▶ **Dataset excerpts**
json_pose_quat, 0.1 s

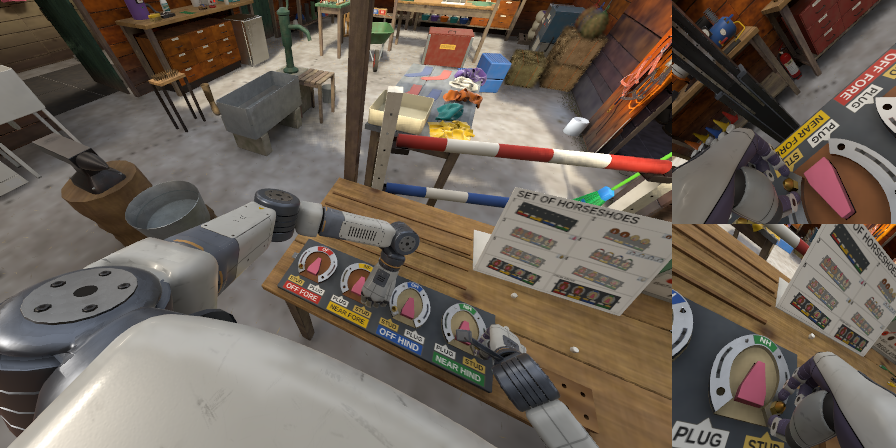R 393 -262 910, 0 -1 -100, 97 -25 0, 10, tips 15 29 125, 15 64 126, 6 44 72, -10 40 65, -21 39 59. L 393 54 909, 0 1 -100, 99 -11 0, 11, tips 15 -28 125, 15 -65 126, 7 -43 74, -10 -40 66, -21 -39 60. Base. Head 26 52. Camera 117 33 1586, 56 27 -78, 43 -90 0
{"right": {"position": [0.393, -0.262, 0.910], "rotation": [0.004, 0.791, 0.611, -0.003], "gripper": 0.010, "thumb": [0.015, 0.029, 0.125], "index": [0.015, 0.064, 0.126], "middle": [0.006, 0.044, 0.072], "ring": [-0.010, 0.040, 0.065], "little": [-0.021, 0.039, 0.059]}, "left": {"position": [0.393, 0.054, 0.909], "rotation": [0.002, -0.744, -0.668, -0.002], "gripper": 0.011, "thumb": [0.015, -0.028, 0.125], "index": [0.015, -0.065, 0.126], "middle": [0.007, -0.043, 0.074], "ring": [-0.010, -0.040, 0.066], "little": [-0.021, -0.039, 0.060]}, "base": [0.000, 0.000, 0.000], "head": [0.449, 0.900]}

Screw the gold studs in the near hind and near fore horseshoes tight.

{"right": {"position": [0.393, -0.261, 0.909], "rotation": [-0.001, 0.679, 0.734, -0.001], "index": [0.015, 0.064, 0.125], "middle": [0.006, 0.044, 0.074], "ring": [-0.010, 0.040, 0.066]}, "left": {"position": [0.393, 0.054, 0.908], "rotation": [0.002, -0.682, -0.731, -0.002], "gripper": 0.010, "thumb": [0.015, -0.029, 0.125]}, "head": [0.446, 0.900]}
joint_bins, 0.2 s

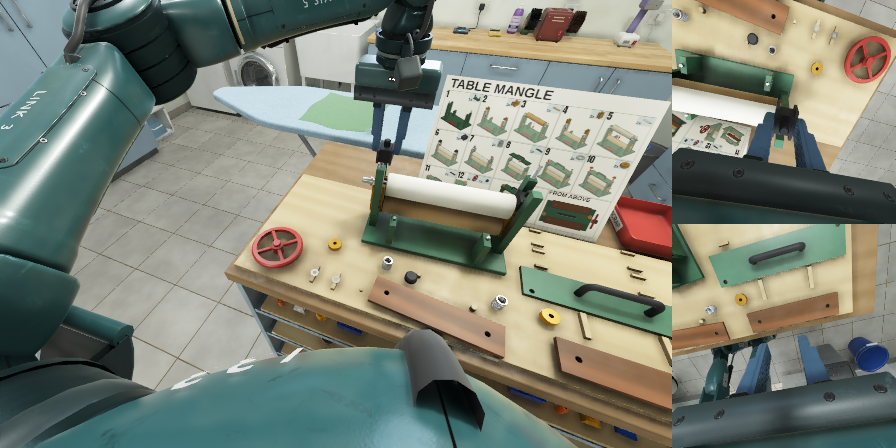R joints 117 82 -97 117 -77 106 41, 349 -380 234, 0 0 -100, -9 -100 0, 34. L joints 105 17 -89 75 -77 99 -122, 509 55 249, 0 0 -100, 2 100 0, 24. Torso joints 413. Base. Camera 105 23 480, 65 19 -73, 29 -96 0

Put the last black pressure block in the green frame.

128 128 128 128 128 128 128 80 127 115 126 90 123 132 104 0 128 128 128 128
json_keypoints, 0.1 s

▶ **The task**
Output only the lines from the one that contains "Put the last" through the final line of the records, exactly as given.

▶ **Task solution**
Put the last black pressure block in the green frame.

128 128 128 128 128 128 128 80 127 115 126 90 123 132 104 0 128 128 128 128
json_keypoints, 0.1 s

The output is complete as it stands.